MARTINEZ — A Knightsen man who has now been convicted in three separate homicides was sentenced last month to 76 years to life in prison for a Pittsburg fatal stabbing in which he incorrectly assumed the victim had something to do with his daughter’s disappearance.
Jimmy Biles Jr., 50, was convicted in August of murdering Albert Lea Jr., 49, in a 2019 stabbing at Pittsburg’s El Pueblo neighborhood. Lea’s attorney argued during trial that killing was self-defense because Lea struck Biles in the head with a perfume bottle.
The day of the stabbing, Biles made several frantic calls to police saying his young daughter was a human trafficking victim and being held against her will in Pittsburg.

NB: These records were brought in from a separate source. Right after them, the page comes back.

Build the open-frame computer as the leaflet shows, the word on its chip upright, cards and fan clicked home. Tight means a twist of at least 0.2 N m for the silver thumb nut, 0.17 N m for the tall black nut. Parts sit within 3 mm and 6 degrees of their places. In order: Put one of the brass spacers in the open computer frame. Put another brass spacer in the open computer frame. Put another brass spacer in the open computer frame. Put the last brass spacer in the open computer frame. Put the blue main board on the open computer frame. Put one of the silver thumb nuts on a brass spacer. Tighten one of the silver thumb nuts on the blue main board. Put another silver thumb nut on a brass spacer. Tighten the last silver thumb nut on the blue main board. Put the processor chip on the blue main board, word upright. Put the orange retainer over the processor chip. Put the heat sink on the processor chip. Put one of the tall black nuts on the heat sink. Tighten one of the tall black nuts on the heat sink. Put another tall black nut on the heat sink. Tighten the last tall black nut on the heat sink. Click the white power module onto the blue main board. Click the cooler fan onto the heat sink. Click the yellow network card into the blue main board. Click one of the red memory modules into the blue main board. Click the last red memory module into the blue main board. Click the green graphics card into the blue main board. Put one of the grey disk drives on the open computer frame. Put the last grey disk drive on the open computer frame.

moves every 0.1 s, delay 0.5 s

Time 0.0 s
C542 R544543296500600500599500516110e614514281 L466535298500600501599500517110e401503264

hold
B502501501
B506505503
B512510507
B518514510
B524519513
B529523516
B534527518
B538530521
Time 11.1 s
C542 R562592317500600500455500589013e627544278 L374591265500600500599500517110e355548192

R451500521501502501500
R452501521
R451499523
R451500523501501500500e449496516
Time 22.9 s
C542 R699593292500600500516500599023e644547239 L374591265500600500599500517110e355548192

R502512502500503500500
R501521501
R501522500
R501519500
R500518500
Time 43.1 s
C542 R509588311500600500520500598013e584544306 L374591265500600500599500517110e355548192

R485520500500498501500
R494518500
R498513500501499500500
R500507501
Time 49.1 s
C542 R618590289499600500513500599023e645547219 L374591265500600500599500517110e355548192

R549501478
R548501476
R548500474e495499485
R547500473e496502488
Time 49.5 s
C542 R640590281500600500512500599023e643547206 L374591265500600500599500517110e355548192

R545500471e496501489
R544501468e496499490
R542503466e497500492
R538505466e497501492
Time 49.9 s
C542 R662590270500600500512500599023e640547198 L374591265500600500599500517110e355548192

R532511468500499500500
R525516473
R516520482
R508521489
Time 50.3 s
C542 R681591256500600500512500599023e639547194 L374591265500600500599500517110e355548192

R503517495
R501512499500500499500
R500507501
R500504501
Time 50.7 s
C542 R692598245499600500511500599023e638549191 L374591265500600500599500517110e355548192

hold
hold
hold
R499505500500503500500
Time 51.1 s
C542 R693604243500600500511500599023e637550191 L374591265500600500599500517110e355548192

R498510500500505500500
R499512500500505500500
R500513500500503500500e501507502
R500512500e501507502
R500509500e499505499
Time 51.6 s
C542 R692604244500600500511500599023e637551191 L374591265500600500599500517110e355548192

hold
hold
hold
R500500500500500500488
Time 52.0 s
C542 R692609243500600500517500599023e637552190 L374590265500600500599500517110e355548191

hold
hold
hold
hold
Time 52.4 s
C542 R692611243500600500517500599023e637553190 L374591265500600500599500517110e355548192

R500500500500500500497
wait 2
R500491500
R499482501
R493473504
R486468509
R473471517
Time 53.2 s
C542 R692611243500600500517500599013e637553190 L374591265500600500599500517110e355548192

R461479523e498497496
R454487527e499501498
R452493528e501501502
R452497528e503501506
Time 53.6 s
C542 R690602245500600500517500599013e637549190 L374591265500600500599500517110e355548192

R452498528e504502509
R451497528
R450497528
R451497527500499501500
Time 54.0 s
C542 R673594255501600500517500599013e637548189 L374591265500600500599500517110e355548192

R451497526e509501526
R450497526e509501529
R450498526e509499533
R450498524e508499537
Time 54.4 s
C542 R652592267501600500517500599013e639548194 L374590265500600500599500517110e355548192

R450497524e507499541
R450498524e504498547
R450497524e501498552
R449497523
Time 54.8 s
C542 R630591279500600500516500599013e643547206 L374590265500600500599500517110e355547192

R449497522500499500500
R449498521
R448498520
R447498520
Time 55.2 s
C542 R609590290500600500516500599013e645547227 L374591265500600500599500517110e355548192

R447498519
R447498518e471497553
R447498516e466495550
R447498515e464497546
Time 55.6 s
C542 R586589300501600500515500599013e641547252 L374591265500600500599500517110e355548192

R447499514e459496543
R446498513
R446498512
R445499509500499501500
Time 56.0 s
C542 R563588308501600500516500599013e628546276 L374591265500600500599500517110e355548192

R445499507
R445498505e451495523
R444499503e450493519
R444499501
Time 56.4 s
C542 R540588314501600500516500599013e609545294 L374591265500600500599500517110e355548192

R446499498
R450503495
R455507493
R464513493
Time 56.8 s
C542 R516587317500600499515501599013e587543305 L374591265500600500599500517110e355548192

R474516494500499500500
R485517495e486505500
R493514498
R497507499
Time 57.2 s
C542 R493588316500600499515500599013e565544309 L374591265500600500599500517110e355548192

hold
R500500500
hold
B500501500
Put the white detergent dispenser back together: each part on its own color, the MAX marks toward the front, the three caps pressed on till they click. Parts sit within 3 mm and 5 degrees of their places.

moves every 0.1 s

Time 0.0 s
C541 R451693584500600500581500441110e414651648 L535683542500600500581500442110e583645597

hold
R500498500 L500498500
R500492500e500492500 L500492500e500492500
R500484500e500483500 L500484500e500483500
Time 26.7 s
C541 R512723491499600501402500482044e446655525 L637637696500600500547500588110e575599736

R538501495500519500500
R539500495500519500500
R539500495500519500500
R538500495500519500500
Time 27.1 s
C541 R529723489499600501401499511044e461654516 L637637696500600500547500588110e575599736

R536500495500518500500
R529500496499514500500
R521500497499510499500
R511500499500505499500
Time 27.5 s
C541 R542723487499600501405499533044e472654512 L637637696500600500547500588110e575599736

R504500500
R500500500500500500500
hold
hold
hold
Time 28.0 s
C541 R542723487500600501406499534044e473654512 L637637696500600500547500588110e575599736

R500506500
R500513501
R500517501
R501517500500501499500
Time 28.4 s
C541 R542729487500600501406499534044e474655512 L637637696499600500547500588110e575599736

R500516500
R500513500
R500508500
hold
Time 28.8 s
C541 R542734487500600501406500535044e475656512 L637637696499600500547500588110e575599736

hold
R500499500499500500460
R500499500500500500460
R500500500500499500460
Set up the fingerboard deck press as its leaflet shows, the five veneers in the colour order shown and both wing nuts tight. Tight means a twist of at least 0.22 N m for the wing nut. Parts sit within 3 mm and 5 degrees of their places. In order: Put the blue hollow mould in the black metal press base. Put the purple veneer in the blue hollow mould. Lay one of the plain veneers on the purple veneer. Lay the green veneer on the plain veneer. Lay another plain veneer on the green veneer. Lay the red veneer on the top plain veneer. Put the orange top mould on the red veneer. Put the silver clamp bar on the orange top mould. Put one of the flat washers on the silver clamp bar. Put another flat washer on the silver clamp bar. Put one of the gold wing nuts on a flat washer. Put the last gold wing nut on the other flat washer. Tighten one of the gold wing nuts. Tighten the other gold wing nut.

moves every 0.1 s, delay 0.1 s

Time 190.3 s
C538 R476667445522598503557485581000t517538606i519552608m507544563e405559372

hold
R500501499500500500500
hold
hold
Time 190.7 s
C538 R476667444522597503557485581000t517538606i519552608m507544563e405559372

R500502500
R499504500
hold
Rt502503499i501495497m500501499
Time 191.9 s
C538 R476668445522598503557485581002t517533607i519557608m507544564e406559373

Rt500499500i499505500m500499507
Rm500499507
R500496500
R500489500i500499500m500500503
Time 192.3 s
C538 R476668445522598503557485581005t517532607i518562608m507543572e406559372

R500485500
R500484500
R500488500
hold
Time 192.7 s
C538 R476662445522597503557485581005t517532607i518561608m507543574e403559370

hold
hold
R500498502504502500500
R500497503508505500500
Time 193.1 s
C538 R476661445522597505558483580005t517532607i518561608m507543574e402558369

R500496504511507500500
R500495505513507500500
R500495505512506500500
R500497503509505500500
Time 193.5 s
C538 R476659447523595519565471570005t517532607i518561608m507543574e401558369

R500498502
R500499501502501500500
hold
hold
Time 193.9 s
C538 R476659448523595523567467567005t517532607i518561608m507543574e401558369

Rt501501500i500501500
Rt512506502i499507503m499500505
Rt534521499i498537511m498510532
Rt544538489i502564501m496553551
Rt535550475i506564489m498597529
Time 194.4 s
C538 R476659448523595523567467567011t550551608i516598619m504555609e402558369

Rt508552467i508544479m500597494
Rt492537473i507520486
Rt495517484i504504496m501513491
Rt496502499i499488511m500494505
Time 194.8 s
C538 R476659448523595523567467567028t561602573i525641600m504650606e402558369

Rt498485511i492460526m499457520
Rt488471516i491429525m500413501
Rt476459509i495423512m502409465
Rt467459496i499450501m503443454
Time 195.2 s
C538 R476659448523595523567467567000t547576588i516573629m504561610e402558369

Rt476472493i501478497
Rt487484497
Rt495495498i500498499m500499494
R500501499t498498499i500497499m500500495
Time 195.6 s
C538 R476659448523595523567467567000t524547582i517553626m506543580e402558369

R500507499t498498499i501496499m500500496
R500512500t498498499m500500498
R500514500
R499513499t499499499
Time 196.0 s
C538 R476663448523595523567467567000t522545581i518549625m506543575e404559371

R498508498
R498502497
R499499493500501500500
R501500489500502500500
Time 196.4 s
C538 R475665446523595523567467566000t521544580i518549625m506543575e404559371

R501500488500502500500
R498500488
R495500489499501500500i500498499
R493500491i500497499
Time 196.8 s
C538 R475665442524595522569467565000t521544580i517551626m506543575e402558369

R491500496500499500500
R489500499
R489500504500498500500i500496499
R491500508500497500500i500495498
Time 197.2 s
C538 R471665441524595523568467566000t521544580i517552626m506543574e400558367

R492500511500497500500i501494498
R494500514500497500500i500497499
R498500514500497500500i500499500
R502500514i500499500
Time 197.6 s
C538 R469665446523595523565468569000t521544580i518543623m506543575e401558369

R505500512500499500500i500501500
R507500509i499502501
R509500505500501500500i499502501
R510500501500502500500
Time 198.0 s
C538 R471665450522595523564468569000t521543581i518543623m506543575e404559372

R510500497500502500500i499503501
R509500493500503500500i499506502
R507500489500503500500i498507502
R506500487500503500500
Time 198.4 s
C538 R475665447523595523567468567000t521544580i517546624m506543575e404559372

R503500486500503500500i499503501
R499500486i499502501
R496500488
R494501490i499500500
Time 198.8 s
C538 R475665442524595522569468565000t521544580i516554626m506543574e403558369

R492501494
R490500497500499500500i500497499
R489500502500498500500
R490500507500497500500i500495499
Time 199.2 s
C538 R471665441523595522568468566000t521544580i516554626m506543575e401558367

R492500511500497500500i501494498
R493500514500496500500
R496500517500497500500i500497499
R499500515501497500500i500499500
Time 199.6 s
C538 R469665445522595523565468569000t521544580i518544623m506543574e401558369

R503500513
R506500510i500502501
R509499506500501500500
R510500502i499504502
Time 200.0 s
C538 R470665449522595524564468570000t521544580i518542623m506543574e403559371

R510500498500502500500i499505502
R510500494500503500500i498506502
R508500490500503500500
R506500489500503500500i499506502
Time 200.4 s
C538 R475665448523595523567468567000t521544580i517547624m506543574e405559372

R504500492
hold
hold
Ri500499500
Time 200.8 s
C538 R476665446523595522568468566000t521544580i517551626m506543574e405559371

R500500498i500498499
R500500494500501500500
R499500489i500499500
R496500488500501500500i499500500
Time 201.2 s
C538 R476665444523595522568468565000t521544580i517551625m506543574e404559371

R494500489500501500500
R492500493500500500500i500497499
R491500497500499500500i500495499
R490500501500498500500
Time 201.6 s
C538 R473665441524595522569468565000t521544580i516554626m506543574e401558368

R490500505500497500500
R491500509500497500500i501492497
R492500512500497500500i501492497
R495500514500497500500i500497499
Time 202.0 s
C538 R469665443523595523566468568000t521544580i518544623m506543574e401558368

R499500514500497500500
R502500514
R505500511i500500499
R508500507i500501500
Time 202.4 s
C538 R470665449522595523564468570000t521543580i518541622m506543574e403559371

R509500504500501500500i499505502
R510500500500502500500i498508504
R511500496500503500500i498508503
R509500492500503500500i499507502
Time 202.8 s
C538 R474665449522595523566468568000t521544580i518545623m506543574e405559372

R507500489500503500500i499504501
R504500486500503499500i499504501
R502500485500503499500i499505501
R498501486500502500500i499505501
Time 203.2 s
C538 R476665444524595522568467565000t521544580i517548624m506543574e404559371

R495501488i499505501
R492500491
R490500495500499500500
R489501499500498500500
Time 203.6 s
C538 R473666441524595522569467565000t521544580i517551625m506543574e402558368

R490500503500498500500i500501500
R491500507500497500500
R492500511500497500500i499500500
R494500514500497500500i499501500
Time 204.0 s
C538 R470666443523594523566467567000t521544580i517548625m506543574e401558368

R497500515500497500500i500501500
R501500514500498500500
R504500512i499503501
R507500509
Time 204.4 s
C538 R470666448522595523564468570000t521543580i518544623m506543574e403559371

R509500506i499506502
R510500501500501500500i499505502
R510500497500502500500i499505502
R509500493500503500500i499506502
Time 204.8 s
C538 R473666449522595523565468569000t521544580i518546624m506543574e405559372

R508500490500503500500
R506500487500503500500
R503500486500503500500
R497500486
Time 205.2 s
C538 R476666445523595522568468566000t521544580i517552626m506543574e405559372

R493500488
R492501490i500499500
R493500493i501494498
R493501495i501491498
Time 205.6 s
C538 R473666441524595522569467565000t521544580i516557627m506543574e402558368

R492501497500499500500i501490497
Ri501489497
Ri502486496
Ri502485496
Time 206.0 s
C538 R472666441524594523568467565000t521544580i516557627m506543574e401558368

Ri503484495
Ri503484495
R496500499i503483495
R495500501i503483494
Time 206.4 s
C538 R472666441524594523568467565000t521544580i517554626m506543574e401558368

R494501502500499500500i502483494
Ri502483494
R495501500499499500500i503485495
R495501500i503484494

When police didn’t respond to the residence, Biles drove to the city’s El Pueblo neighborhood where he found his daughter and picked her up. On the drive out of the area, he saw Lea walking to the store, confronted him, and stabbed him to death while his daughter screamed for him to stop, according to testimony at Biles’ trial.
During the confrontation, Lea said repeatedly he had nothing to do with Biles’ daughter. Authorities identified another juvenile as the person she spent the day with, prosecutors said.
After the stabbing, Biles fled, which his attorney said was out of a lack of faith in the police, not out of guilt.
“The jury in this case has our gratitude, they did the hard work to see the truth about what defendant Biles did,” deputy district attorney Aron DeFerrari said in an email after the sentencing. “Thanks to the jurors and the Pittsburg Police Department, Mr. Biles won’t be able to ever kill anyone again.”
Biles now has three homicide-related convictions under his belt. He was convicted of murder as a juvenile in 1988, and of manslaughter in the commission of a carjacking in 1996, authorities said. Biles’ attorney, Kellin Cooper, didn’t respond to a request for comment.
Biles hasn’t yet been transferred from county jail to state prison to begin serving his sentence. He gets credit for the two years he spent at the jail awaiting trial.